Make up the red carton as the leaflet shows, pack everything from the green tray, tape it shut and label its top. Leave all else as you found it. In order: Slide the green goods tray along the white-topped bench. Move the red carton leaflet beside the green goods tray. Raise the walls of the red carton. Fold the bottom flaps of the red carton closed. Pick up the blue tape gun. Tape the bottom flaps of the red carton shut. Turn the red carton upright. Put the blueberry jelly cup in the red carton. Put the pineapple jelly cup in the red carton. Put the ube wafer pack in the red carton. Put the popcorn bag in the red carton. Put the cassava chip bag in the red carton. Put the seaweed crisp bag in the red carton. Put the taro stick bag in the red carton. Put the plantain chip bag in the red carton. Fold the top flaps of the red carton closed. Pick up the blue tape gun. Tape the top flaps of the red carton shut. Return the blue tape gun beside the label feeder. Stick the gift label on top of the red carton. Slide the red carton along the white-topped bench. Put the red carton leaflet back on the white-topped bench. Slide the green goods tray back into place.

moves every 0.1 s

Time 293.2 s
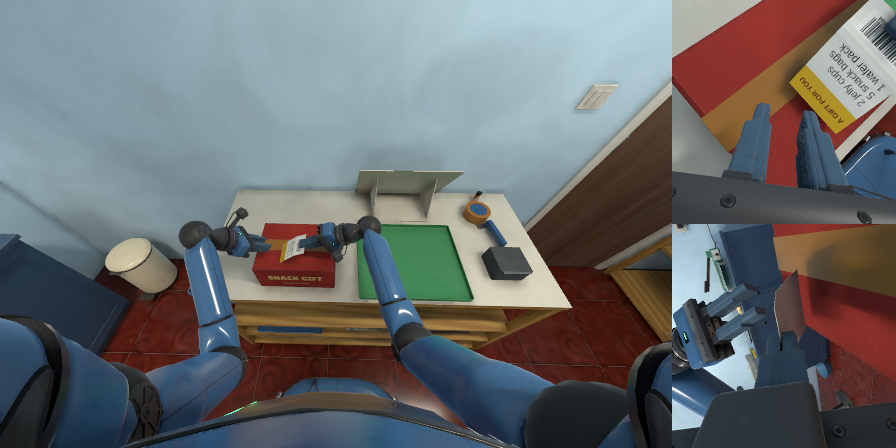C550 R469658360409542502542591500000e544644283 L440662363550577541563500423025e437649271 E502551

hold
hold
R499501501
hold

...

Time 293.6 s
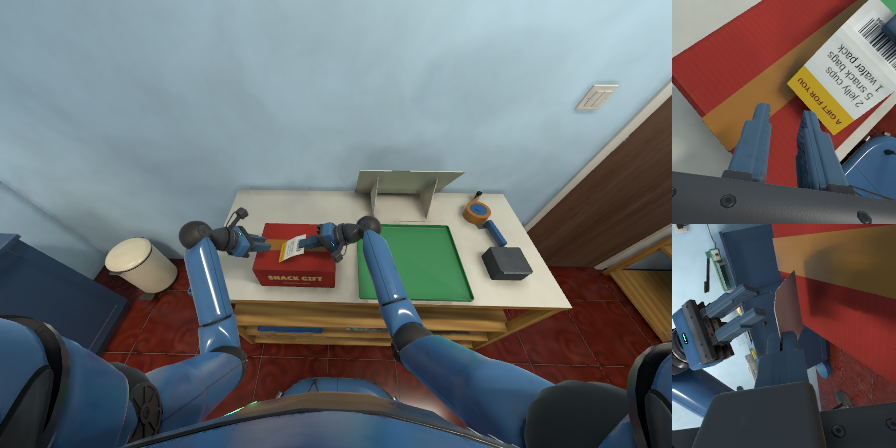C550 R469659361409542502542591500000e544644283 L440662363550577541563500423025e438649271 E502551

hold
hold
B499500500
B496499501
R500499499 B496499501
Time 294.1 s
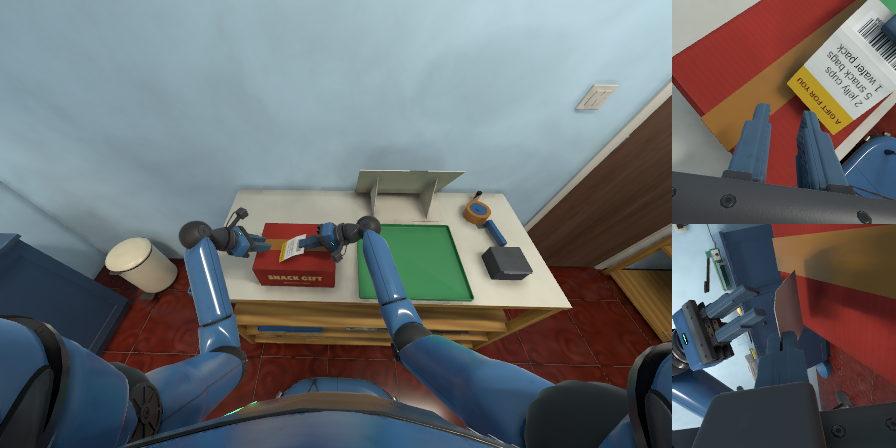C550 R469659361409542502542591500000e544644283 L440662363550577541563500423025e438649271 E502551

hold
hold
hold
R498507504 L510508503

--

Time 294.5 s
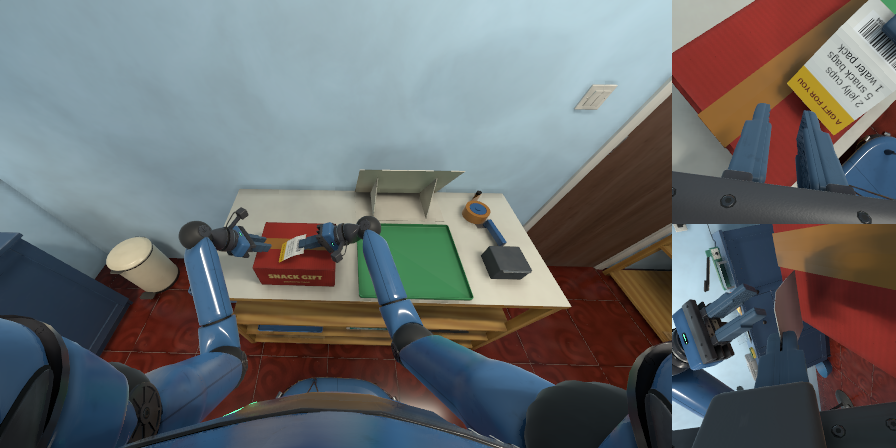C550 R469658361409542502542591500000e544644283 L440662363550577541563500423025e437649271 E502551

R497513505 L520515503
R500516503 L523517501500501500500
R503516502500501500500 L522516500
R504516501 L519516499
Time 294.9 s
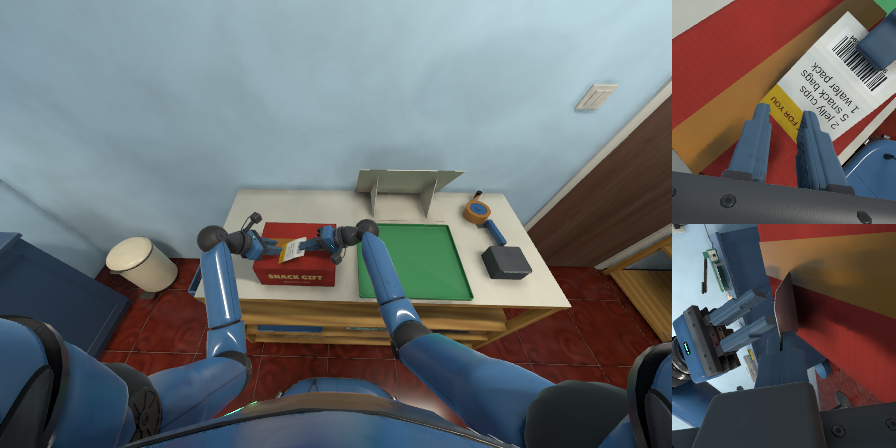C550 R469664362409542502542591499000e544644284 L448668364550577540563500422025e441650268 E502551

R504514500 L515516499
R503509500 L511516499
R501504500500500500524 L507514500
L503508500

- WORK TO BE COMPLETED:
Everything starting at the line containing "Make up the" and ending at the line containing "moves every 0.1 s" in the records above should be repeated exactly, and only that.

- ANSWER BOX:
Make up the red carton as the leaflet shows, pack everything from the green tray, tape it shut and label its top. Leave all else as you found it. In order: Slide the green goods tray along the white-topped bench. Move the red carton leaflet beside the green goods tray. Raise the walls of the red carton. Fold the bottom flaps of the red carton closed. Pick up the blue tape gun. Tape the bottom flaps of the red carton shut. Turn the red carton upright. Put the blueberry jelly cup in the red carton. Put the pineapple jelly cup in the red carton. Put the ube wafer pack in the red carton. Put the popcorn bag in the red carton. Put the cassava chip bag in the red carton. Put the seaweed crisp bag in the red carton. Put the taro stick bag in the red carton. Put the plantain chip bag in the red carton. Fold the top flaps of the red carton closed. Pick up the blue tape gun. Tape the top flaps of the red carton shut. Return the blue tape gun beside the label feeder. Stick the gift label on top of the red carton. Slide the red carton along the white-topped bench. Put the red carton leaflet back on the white-topped bench. Slide the green goods tray back into place.

moves every 0.1 s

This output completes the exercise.